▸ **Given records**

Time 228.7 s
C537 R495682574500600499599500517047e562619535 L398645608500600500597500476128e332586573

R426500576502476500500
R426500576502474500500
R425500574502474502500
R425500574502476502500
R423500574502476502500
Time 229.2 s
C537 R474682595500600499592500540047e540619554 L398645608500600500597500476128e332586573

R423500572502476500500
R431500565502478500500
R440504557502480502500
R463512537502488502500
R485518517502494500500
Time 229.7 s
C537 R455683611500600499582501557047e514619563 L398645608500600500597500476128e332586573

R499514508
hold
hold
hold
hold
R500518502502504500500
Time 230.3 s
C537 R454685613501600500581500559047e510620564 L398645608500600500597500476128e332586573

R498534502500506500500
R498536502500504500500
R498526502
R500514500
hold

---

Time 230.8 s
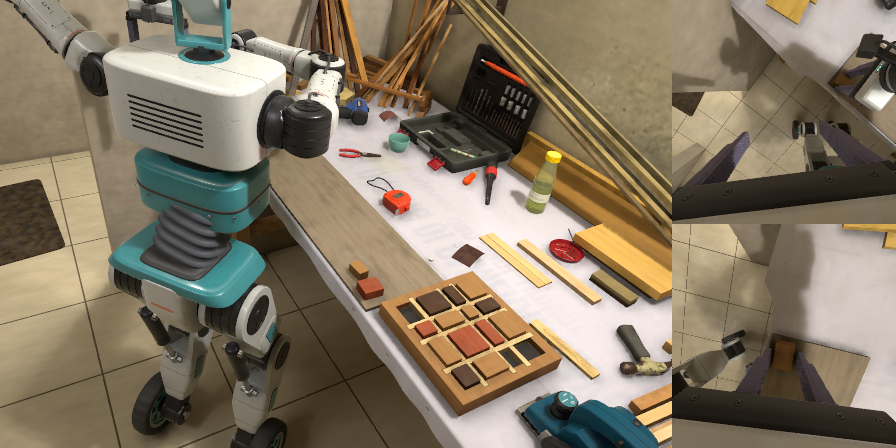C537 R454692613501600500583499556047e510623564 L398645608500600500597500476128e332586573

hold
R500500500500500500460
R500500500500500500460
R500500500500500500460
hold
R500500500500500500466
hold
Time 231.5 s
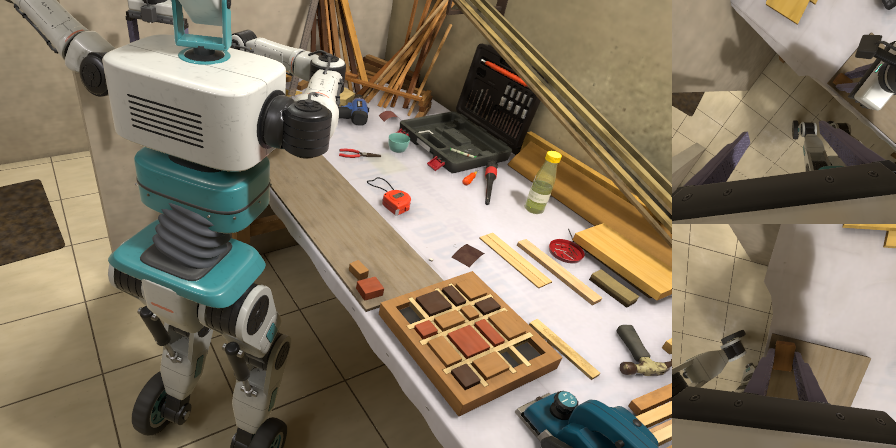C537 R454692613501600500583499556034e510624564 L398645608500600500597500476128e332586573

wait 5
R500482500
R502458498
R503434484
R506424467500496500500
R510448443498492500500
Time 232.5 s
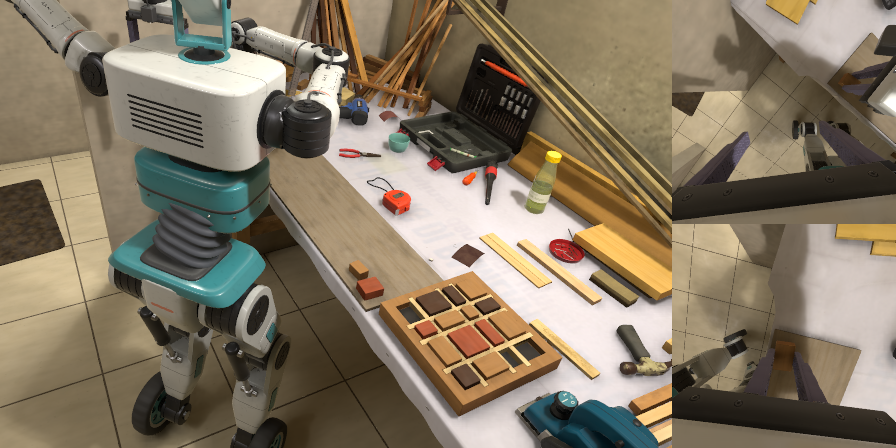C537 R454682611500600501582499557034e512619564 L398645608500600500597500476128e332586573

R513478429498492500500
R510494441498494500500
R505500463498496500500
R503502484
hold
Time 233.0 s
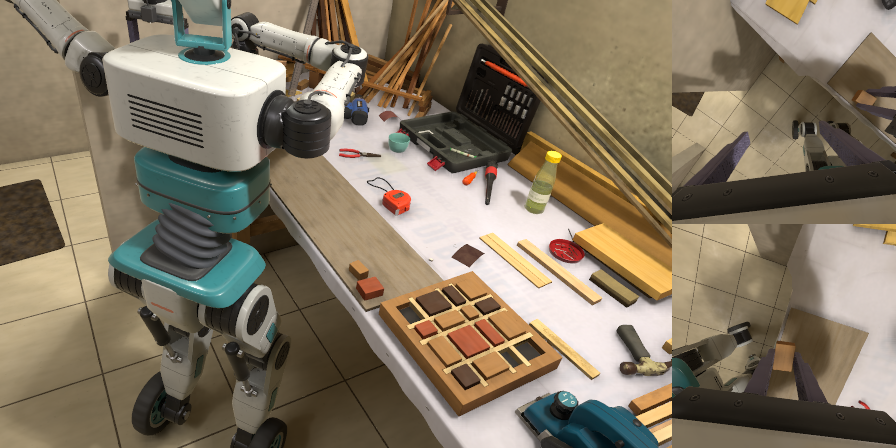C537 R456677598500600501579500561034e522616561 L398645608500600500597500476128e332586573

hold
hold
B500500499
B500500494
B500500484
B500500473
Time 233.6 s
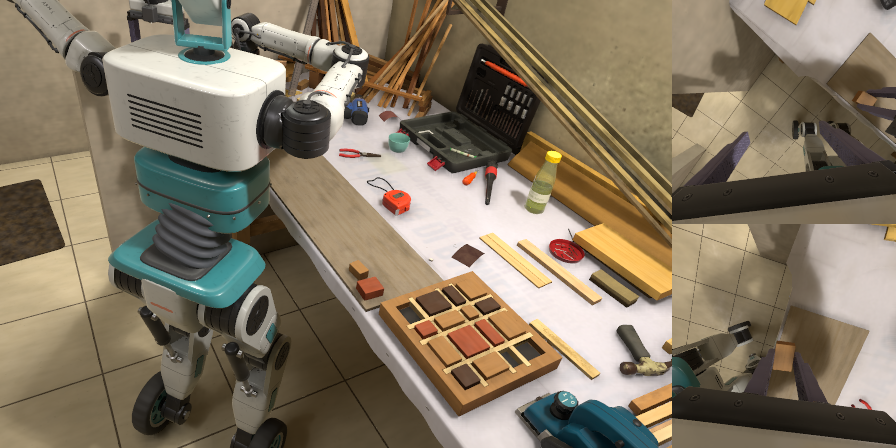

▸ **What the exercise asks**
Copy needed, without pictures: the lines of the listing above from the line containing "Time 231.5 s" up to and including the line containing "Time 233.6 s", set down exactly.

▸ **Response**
Time 231.5 s
C537 R454692613501600500583499556034e510624564 L398645608500600500597500476128e332586573

wait 5
R500482500
R502458498
R503434484
R506424467500496500500
R510448443498492500500
Time 232.5 s
C537 R454682611500600501582499557034e512619564 L398645608500600500597500476128e332586573

R513478429498492500500
R510494441498494500500
R505500463498496500500
R503502484
hold
Time 233.0 s
C537 R456677598500600501579500561034e522616561 L398645608500600500597500476128e332586573

hold
hold
B500500499
B500500494
B500500484
B500500473
Time 233.6 s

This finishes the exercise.